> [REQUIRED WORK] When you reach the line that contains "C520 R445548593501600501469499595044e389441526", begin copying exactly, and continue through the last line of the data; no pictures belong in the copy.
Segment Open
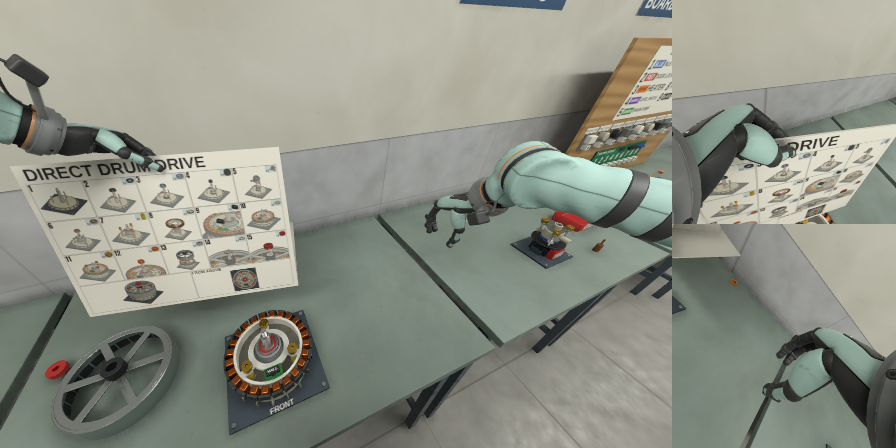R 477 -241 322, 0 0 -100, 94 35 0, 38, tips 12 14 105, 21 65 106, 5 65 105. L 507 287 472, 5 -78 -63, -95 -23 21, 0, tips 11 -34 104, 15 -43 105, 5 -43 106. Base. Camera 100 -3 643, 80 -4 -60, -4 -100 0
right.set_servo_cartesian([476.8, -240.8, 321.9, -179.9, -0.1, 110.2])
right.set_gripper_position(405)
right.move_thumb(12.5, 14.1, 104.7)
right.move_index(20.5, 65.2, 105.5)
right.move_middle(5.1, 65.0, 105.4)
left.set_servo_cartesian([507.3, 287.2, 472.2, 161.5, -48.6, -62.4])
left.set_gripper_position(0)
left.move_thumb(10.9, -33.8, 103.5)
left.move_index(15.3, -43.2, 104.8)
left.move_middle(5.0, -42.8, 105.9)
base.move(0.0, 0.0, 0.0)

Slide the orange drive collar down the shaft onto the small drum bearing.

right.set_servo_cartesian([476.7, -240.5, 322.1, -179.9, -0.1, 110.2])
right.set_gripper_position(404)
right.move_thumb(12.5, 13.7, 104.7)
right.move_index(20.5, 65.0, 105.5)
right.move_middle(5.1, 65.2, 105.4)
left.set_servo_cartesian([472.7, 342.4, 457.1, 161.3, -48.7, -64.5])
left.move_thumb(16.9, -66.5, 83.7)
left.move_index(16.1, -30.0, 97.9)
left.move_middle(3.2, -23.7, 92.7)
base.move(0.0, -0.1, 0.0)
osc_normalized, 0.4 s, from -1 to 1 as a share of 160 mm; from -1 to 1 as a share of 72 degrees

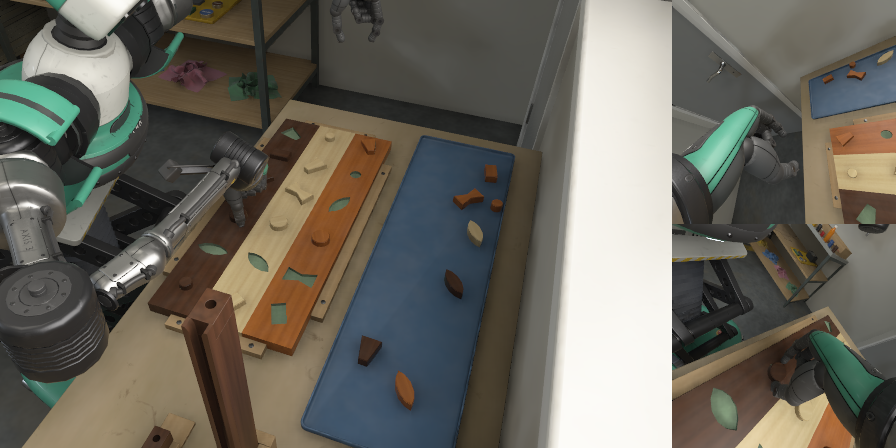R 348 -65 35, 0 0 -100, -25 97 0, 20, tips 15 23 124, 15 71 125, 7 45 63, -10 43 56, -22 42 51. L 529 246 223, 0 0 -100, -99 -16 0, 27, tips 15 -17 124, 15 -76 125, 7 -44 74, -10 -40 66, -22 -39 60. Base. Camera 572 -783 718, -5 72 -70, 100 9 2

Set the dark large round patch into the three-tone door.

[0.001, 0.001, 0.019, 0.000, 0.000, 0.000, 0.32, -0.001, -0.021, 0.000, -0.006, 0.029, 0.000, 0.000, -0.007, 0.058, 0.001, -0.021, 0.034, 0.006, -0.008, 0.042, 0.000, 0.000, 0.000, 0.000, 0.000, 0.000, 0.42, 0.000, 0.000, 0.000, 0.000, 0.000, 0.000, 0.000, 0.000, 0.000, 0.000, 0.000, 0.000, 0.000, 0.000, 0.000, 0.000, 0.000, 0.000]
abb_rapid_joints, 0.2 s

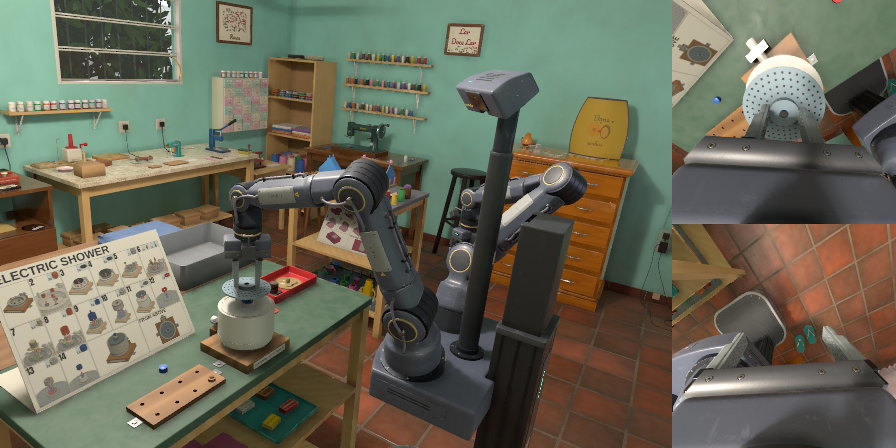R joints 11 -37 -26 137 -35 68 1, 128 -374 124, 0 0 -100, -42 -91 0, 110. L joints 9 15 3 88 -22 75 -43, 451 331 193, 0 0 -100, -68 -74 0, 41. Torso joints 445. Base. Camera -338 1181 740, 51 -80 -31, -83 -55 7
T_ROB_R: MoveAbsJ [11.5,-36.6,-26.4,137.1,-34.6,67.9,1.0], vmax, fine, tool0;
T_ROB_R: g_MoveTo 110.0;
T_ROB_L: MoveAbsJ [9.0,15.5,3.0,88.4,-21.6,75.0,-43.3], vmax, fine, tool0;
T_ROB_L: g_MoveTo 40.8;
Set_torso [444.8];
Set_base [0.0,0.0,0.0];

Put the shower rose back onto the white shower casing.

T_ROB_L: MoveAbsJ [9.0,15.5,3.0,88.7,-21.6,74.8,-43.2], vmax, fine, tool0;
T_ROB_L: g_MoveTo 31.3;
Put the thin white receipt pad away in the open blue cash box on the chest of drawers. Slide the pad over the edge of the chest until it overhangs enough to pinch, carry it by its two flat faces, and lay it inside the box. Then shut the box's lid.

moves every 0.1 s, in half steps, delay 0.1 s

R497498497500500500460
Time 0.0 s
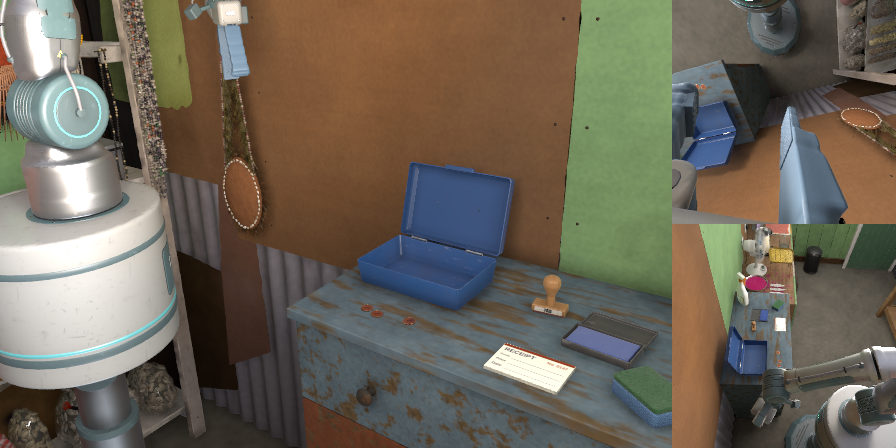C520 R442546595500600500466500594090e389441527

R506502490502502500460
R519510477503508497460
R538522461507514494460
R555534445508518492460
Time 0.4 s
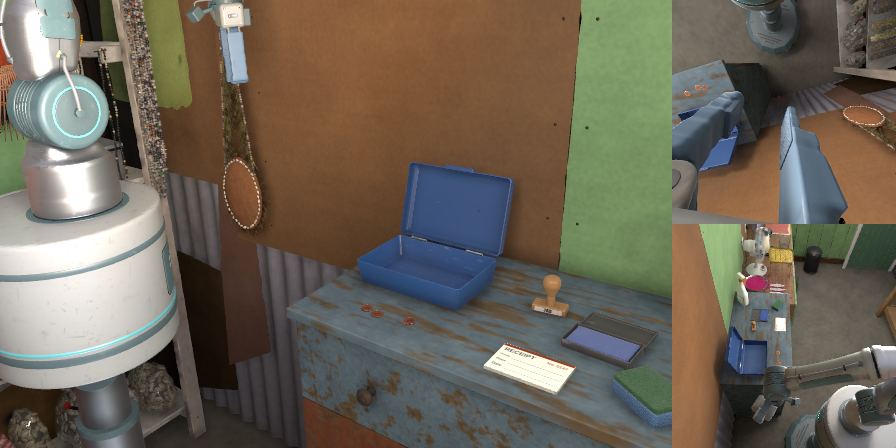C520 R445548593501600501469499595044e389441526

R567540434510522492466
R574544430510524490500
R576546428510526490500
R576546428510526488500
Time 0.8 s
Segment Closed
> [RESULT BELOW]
C520 R445548593501600501469499595044e389441526

R567540434510522492466
R574544430510524490500
R576546428510526490500
R576546428510526488500
Time 0.8 s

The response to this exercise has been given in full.